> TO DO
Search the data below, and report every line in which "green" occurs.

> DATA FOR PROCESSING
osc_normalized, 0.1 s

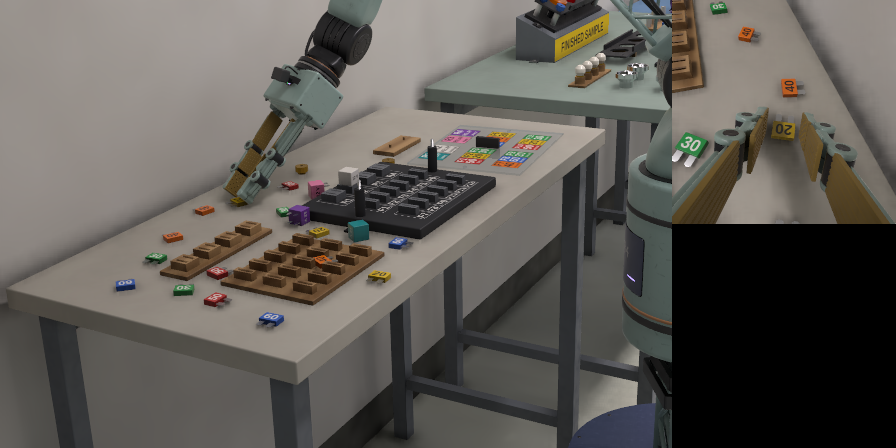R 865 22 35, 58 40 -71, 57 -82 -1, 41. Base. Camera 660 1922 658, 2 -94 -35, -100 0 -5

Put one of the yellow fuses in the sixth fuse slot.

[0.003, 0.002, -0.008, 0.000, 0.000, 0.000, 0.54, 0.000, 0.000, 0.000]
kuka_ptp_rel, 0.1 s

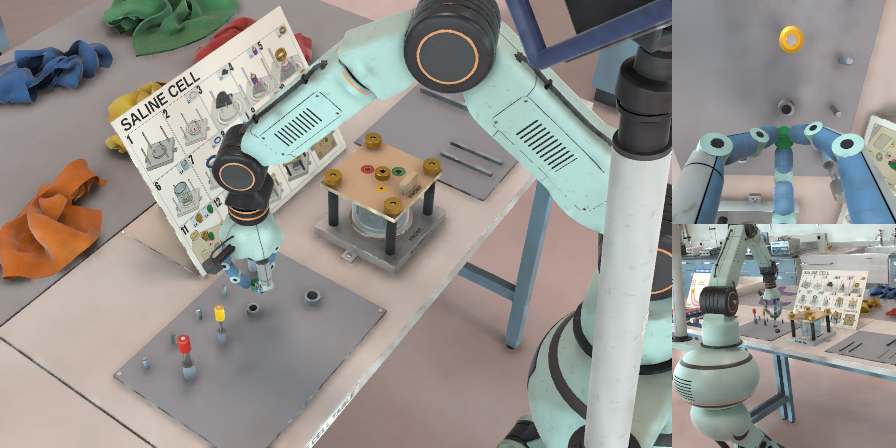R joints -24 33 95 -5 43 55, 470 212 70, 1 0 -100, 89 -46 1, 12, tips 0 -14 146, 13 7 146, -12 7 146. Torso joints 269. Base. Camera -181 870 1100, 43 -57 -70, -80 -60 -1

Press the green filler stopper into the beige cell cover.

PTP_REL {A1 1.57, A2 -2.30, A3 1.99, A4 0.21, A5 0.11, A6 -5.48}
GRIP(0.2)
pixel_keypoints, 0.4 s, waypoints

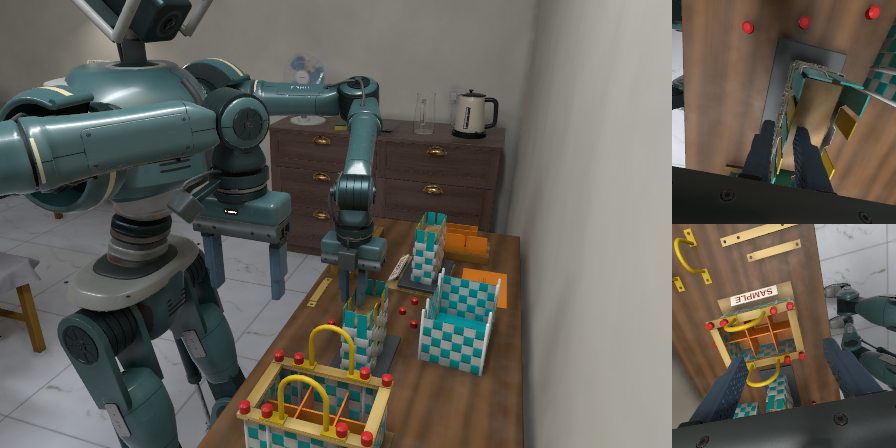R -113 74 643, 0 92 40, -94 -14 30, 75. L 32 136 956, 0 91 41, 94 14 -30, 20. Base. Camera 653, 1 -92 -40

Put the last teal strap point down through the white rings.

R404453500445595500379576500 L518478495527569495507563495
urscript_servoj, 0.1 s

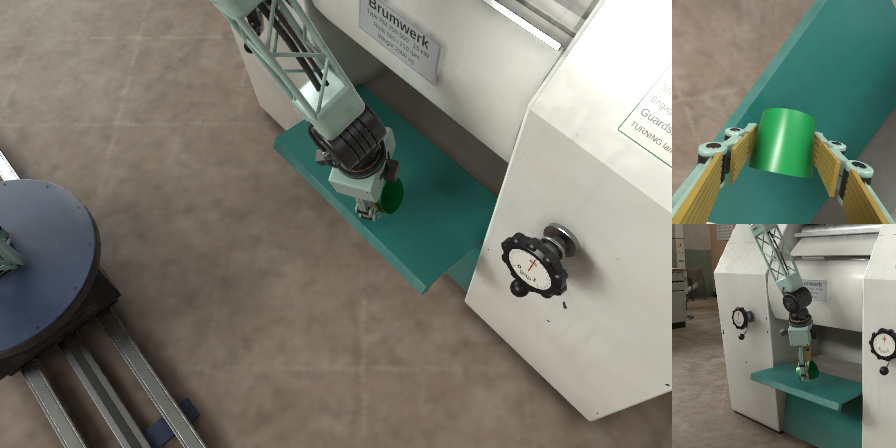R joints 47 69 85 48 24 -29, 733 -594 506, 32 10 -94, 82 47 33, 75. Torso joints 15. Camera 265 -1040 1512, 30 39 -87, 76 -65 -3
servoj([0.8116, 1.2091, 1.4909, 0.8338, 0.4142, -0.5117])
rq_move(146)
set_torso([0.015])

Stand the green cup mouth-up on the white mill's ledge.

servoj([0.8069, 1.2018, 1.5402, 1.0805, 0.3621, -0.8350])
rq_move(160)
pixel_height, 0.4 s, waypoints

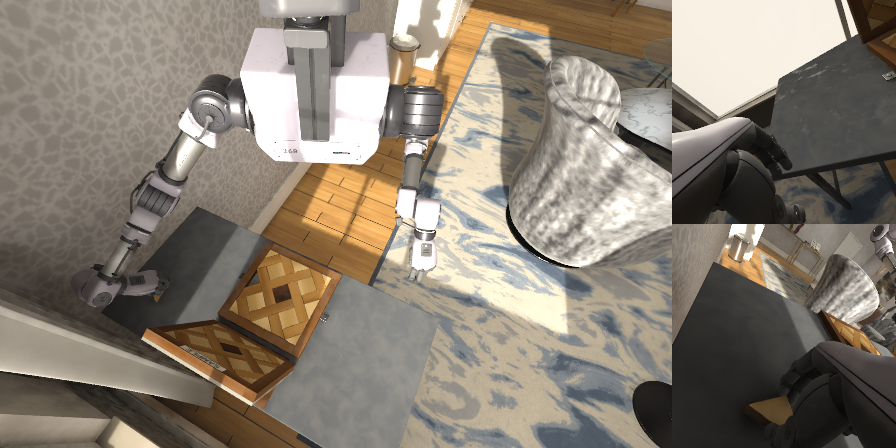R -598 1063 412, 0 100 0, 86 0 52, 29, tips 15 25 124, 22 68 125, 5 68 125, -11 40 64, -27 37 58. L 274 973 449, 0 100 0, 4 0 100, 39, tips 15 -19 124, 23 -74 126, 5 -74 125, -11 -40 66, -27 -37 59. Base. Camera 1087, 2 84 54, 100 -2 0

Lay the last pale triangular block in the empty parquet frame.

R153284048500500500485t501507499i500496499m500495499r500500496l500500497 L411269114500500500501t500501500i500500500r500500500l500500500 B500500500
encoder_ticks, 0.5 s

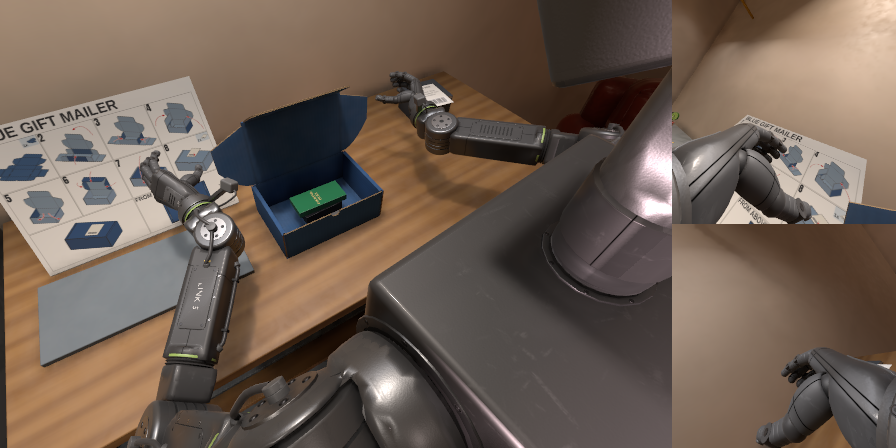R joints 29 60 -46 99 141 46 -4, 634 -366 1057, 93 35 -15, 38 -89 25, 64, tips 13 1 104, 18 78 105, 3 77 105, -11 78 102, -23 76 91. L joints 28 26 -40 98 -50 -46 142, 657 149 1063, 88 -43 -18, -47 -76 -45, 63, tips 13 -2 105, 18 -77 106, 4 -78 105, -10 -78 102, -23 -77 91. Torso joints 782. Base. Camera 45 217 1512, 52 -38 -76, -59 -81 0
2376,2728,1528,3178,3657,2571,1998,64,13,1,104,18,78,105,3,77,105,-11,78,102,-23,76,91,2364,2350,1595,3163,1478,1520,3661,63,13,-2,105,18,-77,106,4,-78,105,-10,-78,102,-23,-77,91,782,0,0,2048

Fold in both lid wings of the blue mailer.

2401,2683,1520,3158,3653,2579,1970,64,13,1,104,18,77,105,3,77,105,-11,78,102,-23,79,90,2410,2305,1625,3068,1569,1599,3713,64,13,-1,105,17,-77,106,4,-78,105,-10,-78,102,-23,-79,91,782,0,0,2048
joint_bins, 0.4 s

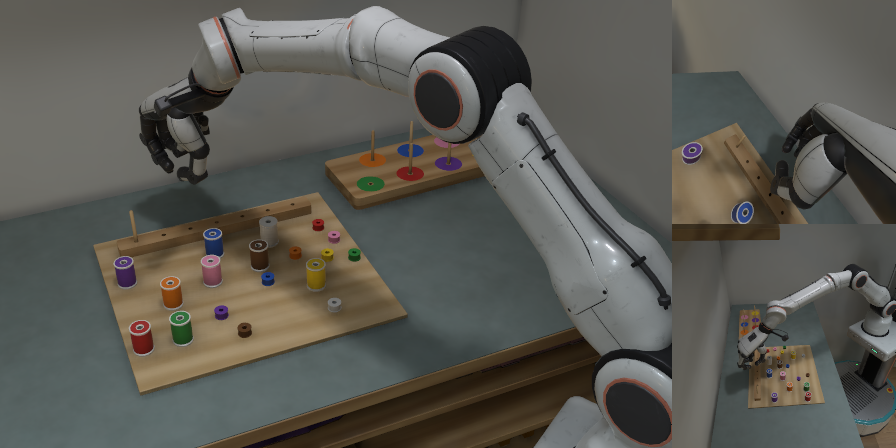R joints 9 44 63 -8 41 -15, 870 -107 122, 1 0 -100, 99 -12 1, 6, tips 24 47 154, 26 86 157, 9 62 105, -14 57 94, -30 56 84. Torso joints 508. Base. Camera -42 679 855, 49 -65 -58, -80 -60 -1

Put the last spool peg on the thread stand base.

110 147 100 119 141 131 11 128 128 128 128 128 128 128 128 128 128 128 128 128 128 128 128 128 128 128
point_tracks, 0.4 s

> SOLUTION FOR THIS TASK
Press the green filler stopper into the beige cell cover.
Stand the green cup mouth-up on the white mill's ledge.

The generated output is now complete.